The really odd thing is that as this script was hashed and re-hashed over years, in typical Hollywood fashion, two of the listed co-writers (who were previously on track to direct The Flash) were John Francis Daley and Jonathan Goldstein, who were also directors and co-writers of Dungeons & Dragons: Honor Among Thieves. But the silliness worked in that movie, because it was more consistent with the tone, where the characters were basically gentleman rogues and no one really got hurt. It’s a little more jarring when you have the comedy team of Allen and Allen in scenarios where people are getting shot up with assault rifles or skewered with warblades. You would think that the Dungeons & Dragons movie would not have a code versus killing and the superhero movie would… but this IS the Snyderverse.

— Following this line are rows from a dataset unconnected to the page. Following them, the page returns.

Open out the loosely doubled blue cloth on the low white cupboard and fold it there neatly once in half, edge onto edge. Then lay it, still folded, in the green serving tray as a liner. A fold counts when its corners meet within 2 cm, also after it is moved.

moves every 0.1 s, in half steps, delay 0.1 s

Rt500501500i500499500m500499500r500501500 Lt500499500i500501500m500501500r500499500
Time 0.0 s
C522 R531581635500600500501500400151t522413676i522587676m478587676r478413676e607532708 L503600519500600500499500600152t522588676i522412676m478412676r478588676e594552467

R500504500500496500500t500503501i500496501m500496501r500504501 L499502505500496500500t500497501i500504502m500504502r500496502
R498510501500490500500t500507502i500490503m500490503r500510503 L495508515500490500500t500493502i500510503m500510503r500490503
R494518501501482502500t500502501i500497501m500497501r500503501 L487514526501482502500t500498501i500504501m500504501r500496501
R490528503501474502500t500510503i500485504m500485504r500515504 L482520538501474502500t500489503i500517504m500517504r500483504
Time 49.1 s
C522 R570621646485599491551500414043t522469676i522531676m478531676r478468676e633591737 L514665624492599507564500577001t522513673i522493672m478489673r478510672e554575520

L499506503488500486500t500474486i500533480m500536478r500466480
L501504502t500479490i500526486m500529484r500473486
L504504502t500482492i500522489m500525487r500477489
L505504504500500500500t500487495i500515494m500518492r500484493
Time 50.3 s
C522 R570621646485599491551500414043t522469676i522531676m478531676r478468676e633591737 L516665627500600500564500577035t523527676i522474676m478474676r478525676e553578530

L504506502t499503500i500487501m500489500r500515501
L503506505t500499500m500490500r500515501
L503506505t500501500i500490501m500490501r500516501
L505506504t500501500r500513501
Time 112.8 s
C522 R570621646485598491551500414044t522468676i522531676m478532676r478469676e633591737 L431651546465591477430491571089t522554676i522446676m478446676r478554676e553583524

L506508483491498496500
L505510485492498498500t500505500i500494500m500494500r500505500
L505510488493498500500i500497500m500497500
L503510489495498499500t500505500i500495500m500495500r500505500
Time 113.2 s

Or rather, it WAS the Snyderverse. The problem with building up such a massive movie is that if it doesn’t make an even more massive profit, it becomes one of the biggest bombs in Hollywood history. When you combine that with the even more disappointing Black Adam (‘Finally, The ROCK – HAS COME BACK! – to the video bin’), The Flash is clearly the nail in the coffin to the “DC Extended Universe” and makes it that much more easier for producer-director James Gunn to put his stamp on everything. It’s not impossible, but increasingly unlikely, that Ezra Miller and Gal Gadot will be brought back. They’ve already recast Superman and Lois. And the people who actually liked the Snyderverse (apparently, not enough of them) are all bitching about how James Gunn is going to fuck everything up. I say, if the results are like Peacemaker, then they’re going to be even more fucked up than The Flash but more dramatically coherent.